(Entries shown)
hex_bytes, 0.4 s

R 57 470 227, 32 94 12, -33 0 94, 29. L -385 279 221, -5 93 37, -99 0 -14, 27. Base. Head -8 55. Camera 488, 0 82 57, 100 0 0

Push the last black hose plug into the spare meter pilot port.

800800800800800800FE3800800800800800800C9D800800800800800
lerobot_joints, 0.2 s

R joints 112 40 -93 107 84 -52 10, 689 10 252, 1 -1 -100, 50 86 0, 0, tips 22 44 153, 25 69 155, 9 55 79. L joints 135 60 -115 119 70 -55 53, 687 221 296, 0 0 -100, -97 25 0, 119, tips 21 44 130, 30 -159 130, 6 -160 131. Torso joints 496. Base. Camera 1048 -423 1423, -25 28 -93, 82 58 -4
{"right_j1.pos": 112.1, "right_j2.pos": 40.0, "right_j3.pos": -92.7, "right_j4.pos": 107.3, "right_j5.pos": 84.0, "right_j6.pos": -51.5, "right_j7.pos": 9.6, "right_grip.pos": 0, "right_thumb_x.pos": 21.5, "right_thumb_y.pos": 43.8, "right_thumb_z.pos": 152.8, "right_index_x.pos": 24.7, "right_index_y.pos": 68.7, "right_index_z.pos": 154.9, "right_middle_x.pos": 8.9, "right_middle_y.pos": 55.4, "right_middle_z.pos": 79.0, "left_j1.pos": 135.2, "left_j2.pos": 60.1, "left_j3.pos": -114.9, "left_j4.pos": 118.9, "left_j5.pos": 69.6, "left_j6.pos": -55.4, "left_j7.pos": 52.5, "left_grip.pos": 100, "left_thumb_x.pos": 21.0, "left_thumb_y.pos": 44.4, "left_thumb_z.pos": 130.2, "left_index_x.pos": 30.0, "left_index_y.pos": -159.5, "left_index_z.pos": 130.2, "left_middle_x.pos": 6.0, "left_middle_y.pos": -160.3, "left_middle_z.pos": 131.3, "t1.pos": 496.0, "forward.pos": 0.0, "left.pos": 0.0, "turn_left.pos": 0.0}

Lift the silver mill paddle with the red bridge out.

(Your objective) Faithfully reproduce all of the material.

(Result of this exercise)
hex_bytes, 0.4 s

R 57 470 227, 32 94 12, -33 0 94, 29. L -385 279 221, -5 93 37, -99 0 -14, 27. Base. Head -8 55. Camera 488, 0 82 57, 100 0 0

Push the last black hose plug into the spare meter pilot port.

800800800800800800FE3800800800800800800C9D800800800800800
lerobot_joints, 0.2 s

R joints 112 40 -93 107 84 -52 10, 689 10 252, 1 -1 -100, 50 86 0, 0, tips 22 44 153, 25 69 155, 9 55 79. L joints 135 60 -115 119 70 -55 53, 687 221 296, 0 0 -100, -97 25 0, 119, tips 21 44 130, 30 -159 130, 6 -160 131. Torso joints 496. Base. Camera 1048 -423 1423, -25 28 -93, 82 58 -4
{"right_j1.pos": 112.1, "right_j2.pos": 40.0, "right_j3.pos": -92.7, "right_j4.pos": 107.3, "right_j5.pos": 84.0, "right_j6.pos": -51.5, "right_j7.pos": 9.6, "right_grip.pos": 0, "right_thumb_x.pos": 21.5, "right_thumb_y.pos": 43.8, "right_thumb_z.pos": 152.8, "right_index_x.pos": 24.7, "right_index_y.pos": 68.7, "right_index_z.pos": 154.9, "right_middle_x.pos": 8.9, "right_middle_y.pos": 55.4, "right_middle_z.pos": 79.0, "left_j1.pos": 135.2, "left_j2.pos": 60.1, "left_j3.pos": -114.9, "left_j4.pos": 118.9, "left_j5.pos": 69.6, "left_j6.pos": -55.4, "left_j7.pos": 52.5, "left_grip.pos": 100, "left_thumb_x.pos": 21.0, "left_thumb_y.pos": 44.4, "left_thumb_z.pos": 130.2, "left_index_x.pos": 30.0, "left_index_y.pos": -159.5, "left_index_z.pos": 130.2, "left_middle_x.pos": 6.0, "left_middle_y.pos": -160.3, "left_middle_z.pos": 131.3, "t1.pos": 496.0, "forward.pos": 0.0, "left.pos": 0.0, "turn_left.pos": 0.0}

Lift the silver mill paddle with the red bridge out.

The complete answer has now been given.